Shortlisted for the German Book Award 2021
The six shortlist candidates have just been announced and schøne agentur represents translation rigths for four of them! Please do not hesitate to get in touch if you’d like to have a closer look at:
Mithu M. Sanyal, IDENTITTI (Hanser) – It’s the 2020s and things are complicated. Then there’s a scandal: Prof. Saraswati is a white woman – and nothing could be worse. Because she holds the chair of Postcolonial Studies in Düsseldorf and is the supreme goddess of identity debates, in which she describes herself as a person of colour. Never before has a story of the present day been so fast-paced and told with such ease.
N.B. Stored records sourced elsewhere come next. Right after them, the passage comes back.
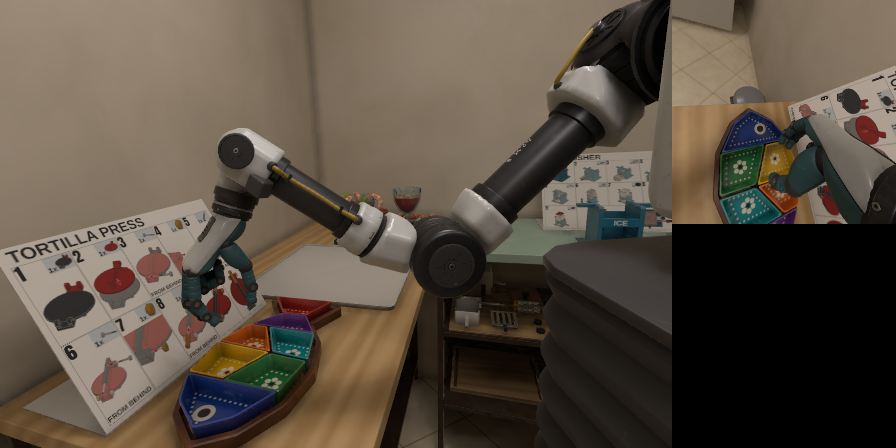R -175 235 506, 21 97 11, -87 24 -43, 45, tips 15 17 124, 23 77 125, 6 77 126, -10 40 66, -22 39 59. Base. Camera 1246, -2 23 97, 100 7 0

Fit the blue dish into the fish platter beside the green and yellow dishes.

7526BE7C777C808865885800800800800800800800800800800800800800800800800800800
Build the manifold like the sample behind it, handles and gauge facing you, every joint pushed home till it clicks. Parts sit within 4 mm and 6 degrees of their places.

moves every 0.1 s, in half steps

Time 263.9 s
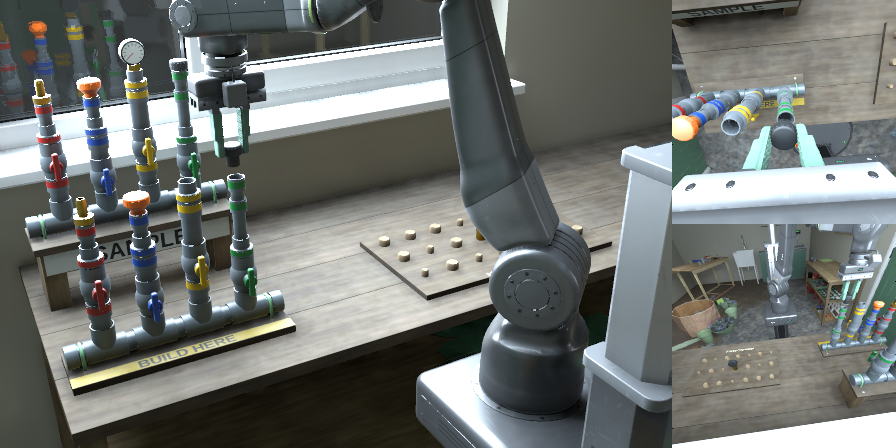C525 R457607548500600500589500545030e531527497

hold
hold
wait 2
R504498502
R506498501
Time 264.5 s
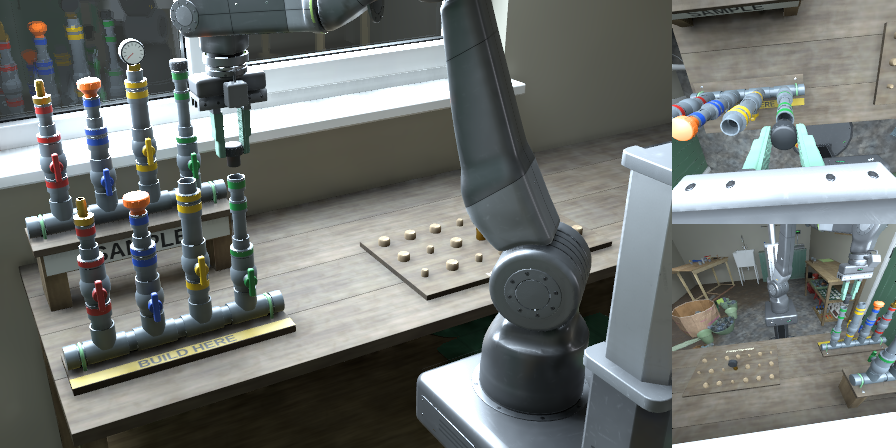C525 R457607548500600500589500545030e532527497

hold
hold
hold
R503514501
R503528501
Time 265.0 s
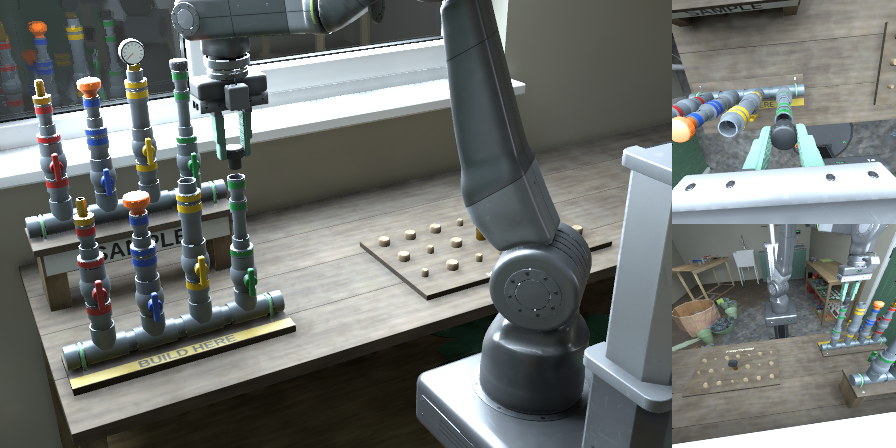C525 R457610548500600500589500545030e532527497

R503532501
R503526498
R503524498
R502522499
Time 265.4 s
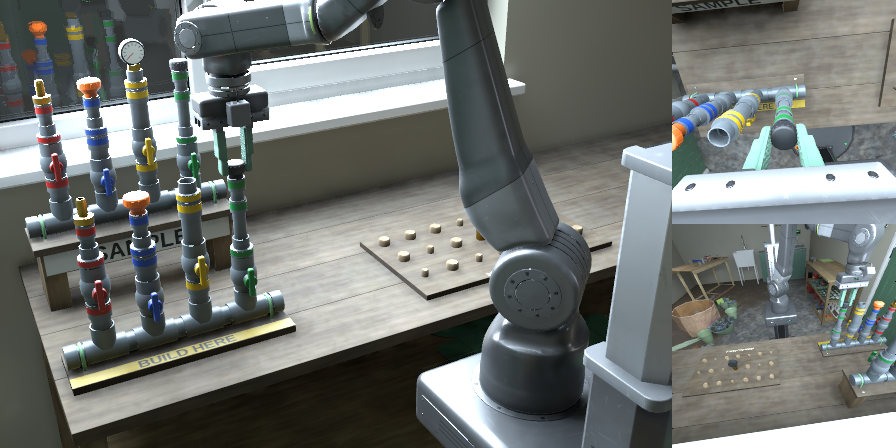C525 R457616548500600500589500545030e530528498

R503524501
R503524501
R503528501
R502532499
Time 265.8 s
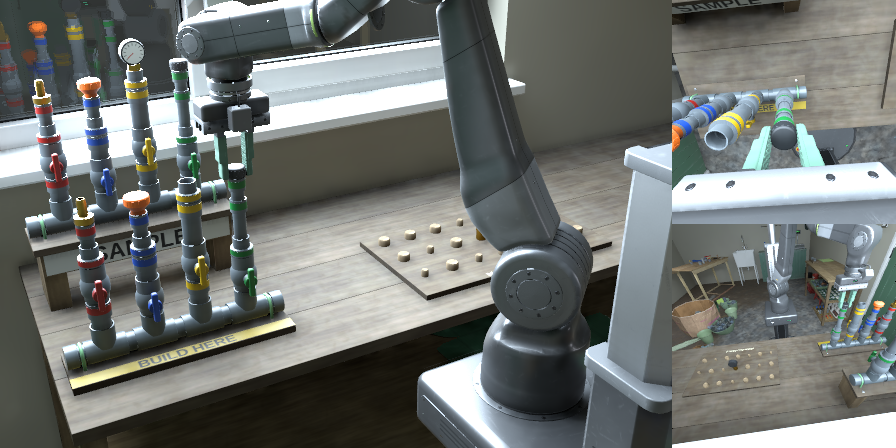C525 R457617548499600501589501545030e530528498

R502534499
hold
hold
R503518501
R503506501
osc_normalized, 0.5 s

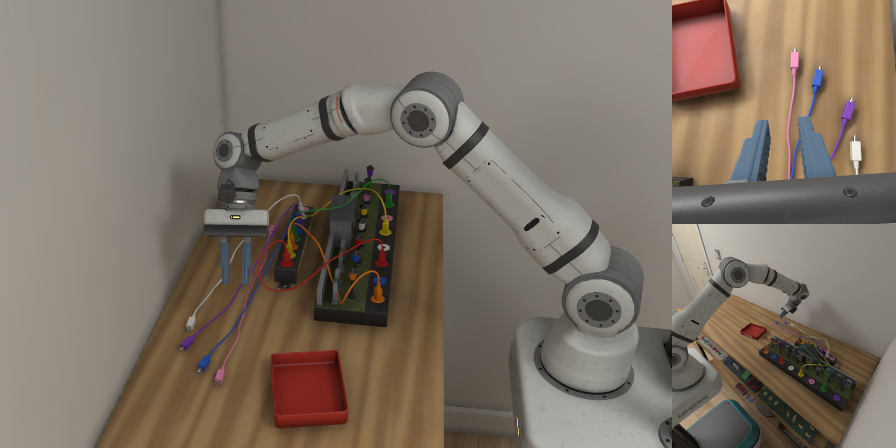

Antje Rávik Strubel, BLUE WOMAN (S. Fischer) – Antje Rávik Strubel’s novel ‚Blue Woman‘, tells in a stirring way of the unequal premises of love, Europe’s abysses and how we normalise the monstrous. Rendered invisible by a sexual assault which no one takes seriously, Adina gets stranded in Helsinki after wandering around aimlessly. In the hotel in which she is working illegally, she meets the Estonian Professor Leonides, a Member of the European Parliament, who falls in love with her. While he campaigns for human rights, Adina searches for a way out of her inner exile.
Norbert Gstrein, THE SECOND JACOB (Hanser) – Jacob recalls doing a film shoot years ago on the Mexican-American border. He remembers women being murdered and the terrible conditions in general, but he only ever witnessed these things from afar. Twice, however, he found himself in the middle of sinister events. Jacob is ashamed and struggles with the simplistic verdicts of the outside world.
Monika Helfer, DADDY (Hanser) – Monika Helfer continues the tale she began in The Riff-Raff – the one of her family. Helfer’s book orbits her father’s life and tells the story of her childhood and adolescence – the spaciousness and library in the mountain recovery home for war victims and the poverty and the cramped conditions in a South Tyrolean settlement with many children in one kitchen. She writes what she knows about her father, a man who, like many of his generation, didn’t say much.